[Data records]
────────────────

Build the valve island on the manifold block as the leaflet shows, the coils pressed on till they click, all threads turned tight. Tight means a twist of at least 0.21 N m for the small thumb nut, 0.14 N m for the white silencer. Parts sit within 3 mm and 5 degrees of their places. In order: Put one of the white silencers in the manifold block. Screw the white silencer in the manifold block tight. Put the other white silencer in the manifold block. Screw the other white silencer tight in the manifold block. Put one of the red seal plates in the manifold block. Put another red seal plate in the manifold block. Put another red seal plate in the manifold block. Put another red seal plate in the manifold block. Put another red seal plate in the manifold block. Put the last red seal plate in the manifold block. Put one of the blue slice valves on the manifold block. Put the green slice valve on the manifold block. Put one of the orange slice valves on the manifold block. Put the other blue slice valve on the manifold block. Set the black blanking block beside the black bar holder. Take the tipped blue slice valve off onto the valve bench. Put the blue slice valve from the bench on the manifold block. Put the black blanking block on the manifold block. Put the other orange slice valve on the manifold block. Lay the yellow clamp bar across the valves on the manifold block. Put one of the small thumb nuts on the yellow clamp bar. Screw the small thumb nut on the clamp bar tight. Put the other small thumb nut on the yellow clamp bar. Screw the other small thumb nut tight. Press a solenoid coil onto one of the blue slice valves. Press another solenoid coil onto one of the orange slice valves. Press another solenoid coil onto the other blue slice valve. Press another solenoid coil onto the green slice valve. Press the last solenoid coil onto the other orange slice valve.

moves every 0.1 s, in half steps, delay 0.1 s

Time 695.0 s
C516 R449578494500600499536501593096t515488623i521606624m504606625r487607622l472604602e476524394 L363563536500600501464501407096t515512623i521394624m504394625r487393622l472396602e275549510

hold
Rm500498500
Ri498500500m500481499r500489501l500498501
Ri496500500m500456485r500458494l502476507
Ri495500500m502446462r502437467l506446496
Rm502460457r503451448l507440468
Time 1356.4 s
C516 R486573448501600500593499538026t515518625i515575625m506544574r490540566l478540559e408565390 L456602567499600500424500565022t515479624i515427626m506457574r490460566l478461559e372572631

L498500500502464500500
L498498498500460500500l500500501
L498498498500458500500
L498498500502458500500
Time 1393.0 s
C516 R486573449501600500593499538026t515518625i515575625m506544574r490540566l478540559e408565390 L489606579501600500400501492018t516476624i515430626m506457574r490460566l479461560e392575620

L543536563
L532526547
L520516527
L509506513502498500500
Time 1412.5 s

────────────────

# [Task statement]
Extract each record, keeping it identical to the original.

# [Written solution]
Build the valve island on the manifold block as the leaflet shows, the coils pressed on till they click, all threads turned tight. Tight means a twist of at least 0.21 N m for the small thumb nut, 0.14 N m for the white silencer. Parts sit within 3 mm and 5 degrees of their places. In order: Put one of the white silencers in the manifold block. Screw the white silencer in the manifold block tight. Put the other white silencer in the manifold block. Screw the other white silencer tight in the manifold block. Put one of the red seal plates in the manifold block. Put another red seal plate in the manifold block. Put another red seal plate in the manifold block. Put another red seal plate in the manifold block. Put another red seal plate in the manifold block. Put the last red seal plate in the manifold block. Put one of the blue slice valves on the manifold block. Put the green slice valve on the manifold block. Put one of the orange slice valves on the manifold block. Put the other blue slice valve on the manifold block. Set the black blanking block beside the black bar holder. Take the tipped blue slice valve off onto the valve bench. Put the blue slice valve from the bench on the manifold block. Put the black blanking block on the manifold block. Put the other orange slice valve on the manifold block. Lay the yellow clamp bar across the valves on the manifold block. Put one of the small thumb nuts on the yellow clamp bar. Screw the small thumb nut on the clamp bar tight. Put the other small thumb nut on the yellow clamp bar. Screw the other small thumb nut tight. Press a solenoid coil onto one of the blue slice valves. Press another solenoid coil onto one of the orange slice valves. Press another solenoid coil onto the other blue slice valve. Press another solenoid coil onto the green slice valve. Press the last solenoid coil onto the other orange slice valve.

moves every 0.1 s, in half steps, delay 0.1 s

Time 695.0 s
C516 R449578494500600499536501593096t515488623i521606624m504606625r487607622l472604602e476524394 L363563536500600501464501407096t515512623i521394624m504394625r487393622l472396602e275549510

hold
Rm500498500
Ri498500500m500481499r500489501l500498501
Ri496500500m500456485r500458494l502476507
Ri495500500m502446462r502437467l506446496
Rm502460457r503451448l507440468
Time 1356.4 s
C516 R486573448501600500593499538026t515518625i515575625m506544574r490540566l478540559e408565390 L456602567499600500424500565022t515479624i515427626m506457574r490460566l478461559e372572631

L498500500502464500500
L498498498500460500500l500500501
L498498498500458500500
L498498500502458500500
Time 1393.0 s
C516 R486573449501600500593499538026t515518625i515575625m506544574r490540566l478540559e408565390 L489606579501600500400501492018t516476624i515430626m506457574r490460566l479461560e392575620

L543536563
L532526547
L520516527
L509506513502498500500
Time 1412.5 s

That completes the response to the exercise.